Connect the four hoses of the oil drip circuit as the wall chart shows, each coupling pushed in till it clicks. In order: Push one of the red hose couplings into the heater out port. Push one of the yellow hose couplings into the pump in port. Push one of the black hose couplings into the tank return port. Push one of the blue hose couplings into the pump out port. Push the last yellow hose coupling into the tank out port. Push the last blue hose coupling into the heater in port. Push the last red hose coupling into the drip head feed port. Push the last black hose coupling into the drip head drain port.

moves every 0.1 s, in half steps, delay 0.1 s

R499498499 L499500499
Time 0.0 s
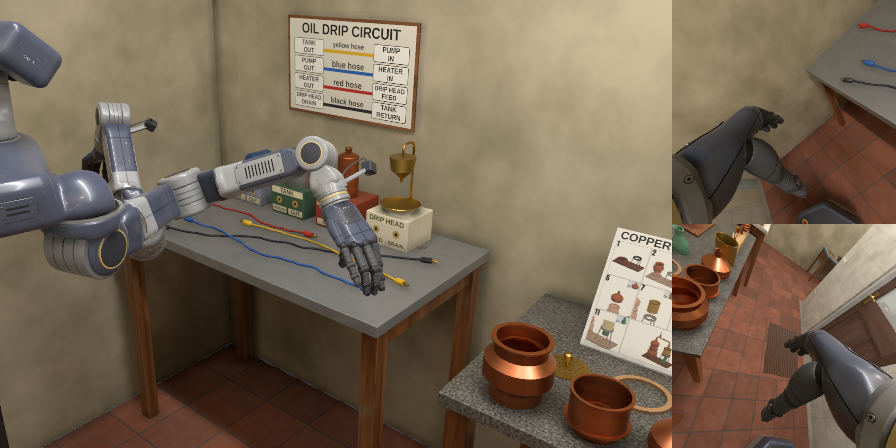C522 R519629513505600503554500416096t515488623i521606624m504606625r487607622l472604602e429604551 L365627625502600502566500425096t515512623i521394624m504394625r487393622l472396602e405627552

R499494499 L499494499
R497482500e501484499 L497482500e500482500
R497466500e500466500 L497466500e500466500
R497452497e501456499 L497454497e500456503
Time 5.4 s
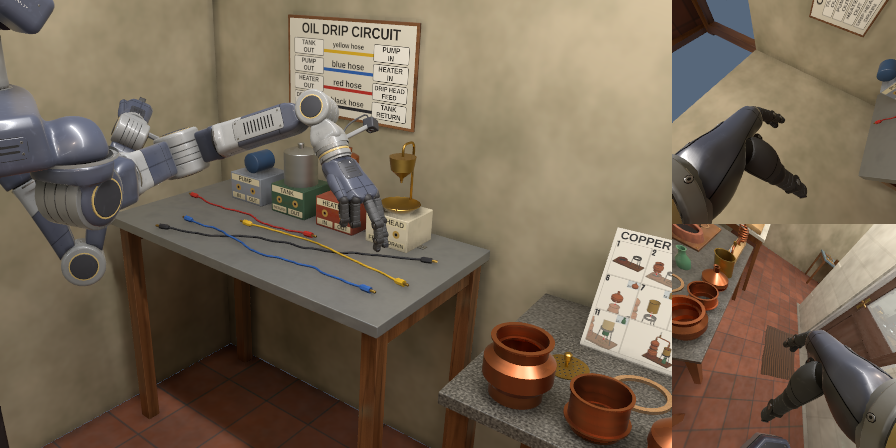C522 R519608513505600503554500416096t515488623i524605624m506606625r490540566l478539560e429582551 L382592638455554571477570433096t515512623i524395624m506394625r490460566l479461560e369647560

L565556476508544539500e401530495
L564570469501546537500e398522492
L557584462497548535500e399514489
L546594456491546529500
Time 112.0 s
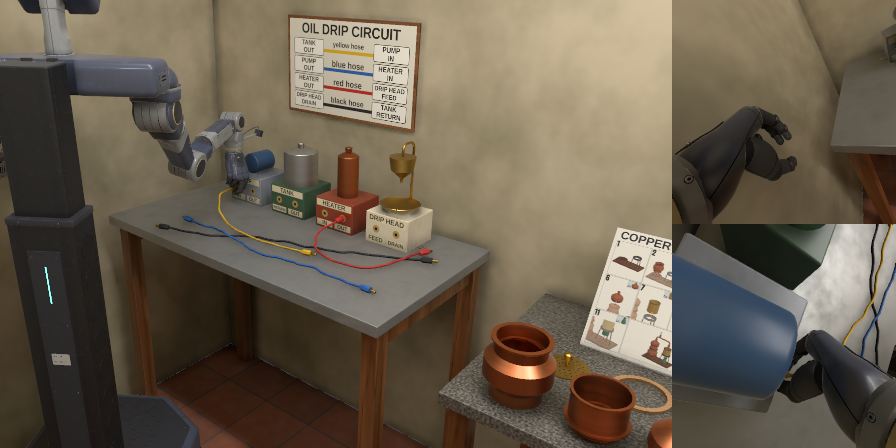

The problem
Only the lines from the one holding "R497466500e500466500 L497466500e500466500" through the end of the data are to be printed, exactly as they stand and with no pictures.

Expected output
R497466500e500466500 L497466500e500466500
R497452497e501456499 L497454497e500456503
Time 5.4 s
C522 R519608513505600503554500416096t515488623i524605624m506606625r490540566l478539560e429582551 L382592638455554571477570433096t515512623i524395624m506394625r490460566l479461560e369647560

L565556476508544539500e401530495
L564570469501546537500e398522492
L557584462497548535500e399514489
L546594456491546529500
Time 112.0 s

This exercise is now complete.